Seven bridges, which were pre-classified as bleeding (yes) and non-bleeding (no) were included in this study (Table 1). The classification by the category ‘bleeding bridges’ based on visual observations is a subjective overall impression of the bridge's condition. Incidents of bleeding from timber bridges, e.g. onto cars underneath, could be isolated cases and the overall impression may be influenced by these incidents and by scattered bleeding problems. Migration or redistribution of creosote from a few areas of a bridge can distort the impression of bleeding. Therefore, regular inspections are necessary to confirm or disprove these impressions. The studied timber bridges have been inspected several times prior to this study. Thus, we have to assume a pre-classification based on thorough visual inspections.

When using discriminant analysis for the classification of the category ‘bleeding bridges’, the three macro-anatomical variables, heartwood content, annual ring width and annual ring angle, were sufficient to correctly classify 86% of the observations on their bleeding performance. Including resin canal per area as a variable, altogether four variables, led to 100% correct classification. Heartwood content dominated the classification and had a great influence as a variable. A degree of 71.5% correct classification was obtained by using only ray-height and annual ring width as variables while excluding heartwood content. However, two misclassifications resulted in this approach, meaning two out of seven bridges, could not be classified correctly. However, the same classification including heartwood as a variable resulted in 1 misclassification. The classification on bridge level is therefore not preferable, when only a few variables are used for classification. Increasing the amount of variables and the number of samples taken from each bridge would help to more accurately classify on bridge level. However, from the 10 variables used in this study (Table 3), only three variables are based on macro-anatomical features, which are easier to examine compared with micro-anatomical features.

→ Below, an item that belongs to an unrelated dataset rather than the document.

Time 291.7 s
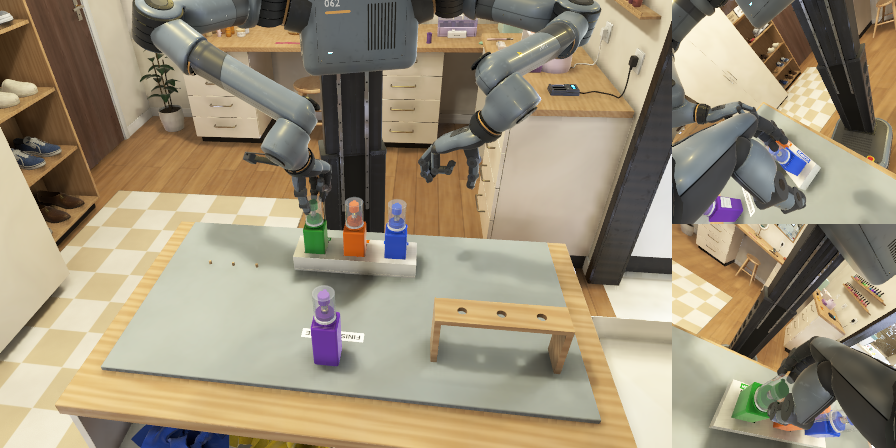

Classification approach based on sample level

Owing to the classification results on bridge level, it was decided to include the level of single wood core samples in this study. The wood core samples were classified as wet surface samples (‘yes’), if an oily or tar-covered surface was present. Smearing and creeping of creosote from surrounding areas on wood core samples leading to incorrect visual impression was not observed. However, temperature during sample preparation is reported as an influencing factor (Chin et al. 1983).

The discriminant analysis using the variables heartwood content, annual ring width and annual ring angle resulted in 88% correct classification when ‘wet sample surface’ was used as category (Table 2).

Table 2

Summary of linear discriminant method of classification.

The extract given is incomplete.